低加入分節型眼内レンズ『レンティスコンフォート』は白内障手術で保険で使える単焦点レンズに分類されるものの、+1.5Dの加入レンズが組み合わさった構造をし、単純な単焦点レンズよりは焦点の幅ができるレンズです。
当院では単焦点レンズを希望の患者さまのうち、このレンティスコンフォートを使う割合が半分程度となっています。

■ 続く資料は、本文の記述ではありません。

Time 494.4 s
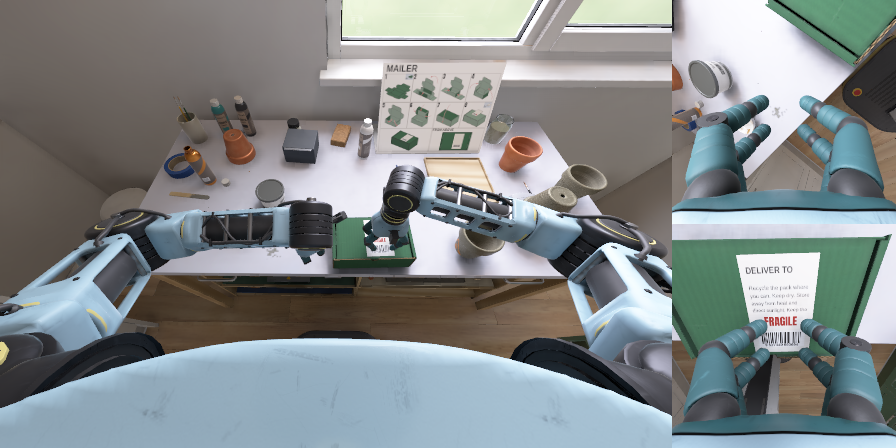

保険の手術で使え、単なる単焦点レンズよりも使いやすく、多焦点レンズよりも副症状が少なく、個人的にはとてもよいレンズと思っていますが、よい部分だけではなく、たくさん使って見えてきた部分もありますので、個人的な感想、印象をちょっとまとめてみました。
・基本的な見える範囲
このレンズは遠方部分と低加入部分とで作られ、遠方部分をしっかり遠くに合わせた場合、中間距離(約60cm)まで見える設計になっています。単純な単焦点レンズよりは焦点の幅が広いレンズになります。ただし、多焦点レンズのように遠くから近くまで(遠くと近くと)見える訳ではありませんので、術後は基本的にある程度、眼鏡が必要になります。
・レンズの使い方(ピントの合わせ方)
繰り返しになりますが、遠方部分をしっかり遠くに合わせた場合、計算上、中間距離(約60cm)まで見えるようになります。ただ、遠方部分は必ずしも遠くに合わせなければならない訳ではなく、遠方部分を中間距離に合わせ、ある程度の近方まで見えるようにすることも可能です。遠方部分を1mに合わせると、近方は40cm前後まで見える計算になります。両眼手術の場合、左右で少し差をつける(マイクロモノビジョン)ことで、単純なモノビジョンより違和感なく、より見える範囲を広くすることもできるかと感じています。
・コントラスト(くっきり見える度合い)
通常の単焦点レンズに比べると、多焦点レンズほどではありませんが、理論上、若干、コントラストは落ちます。多焦点レンズではコントラスト低下による『waxy vision』という症状を感じ、単焦点レンズに入れ換える方がごくたまにいらっしゃいますが、僕はレンティスでは今のところ、waxy visionでレンズ交換が必要なケースは経験していません。
・ハローグレア(夜の光のみえかたの異常)
多焦点レンズでは必ず出るハローグレアですが、レンティスでも時々、ハローグレアを感じる方がいらっしゃいます(10人に1〜2人程度)。ハローグレアの出方はそれ程、強い見え方ではないようです。
・ゴースト症状
視力としては1.2くらい出ても、『少しブレるような感じがする』『見ている物の周りにもう一つ線があるような気がする』といった見え方の方が時々、いらっしゃいます。必ず出るものではありませんが、『ゴースト症状』と呼ばれるものと思われ、この症状があると、視力の割に見え方の物足りなさを感じるようです。
・見え方(屈折度数)の落ち着き方
手術直後から狙い通りの見え方になる場合と、手術直後は若干近視気味になる場合があります。術直後に近視気味でも1ヶ月程度かけて少しずつ狙い通りの見え方になってくることが多いですが、度数が落ち着くのは他のレンズに比べると少し時間がかかるように感じます。
・青視症
レンティスは透明なレンズのため、手術直後は『青みがかって見える』と感じることがあります。
・レンズ度数の製造範囲
どのレンズも度数の製造範囲がありますが、レンティスはその範囲がやや狭く、近視や乱視が強いと目的の見え方にするためのレンズがない場合があります。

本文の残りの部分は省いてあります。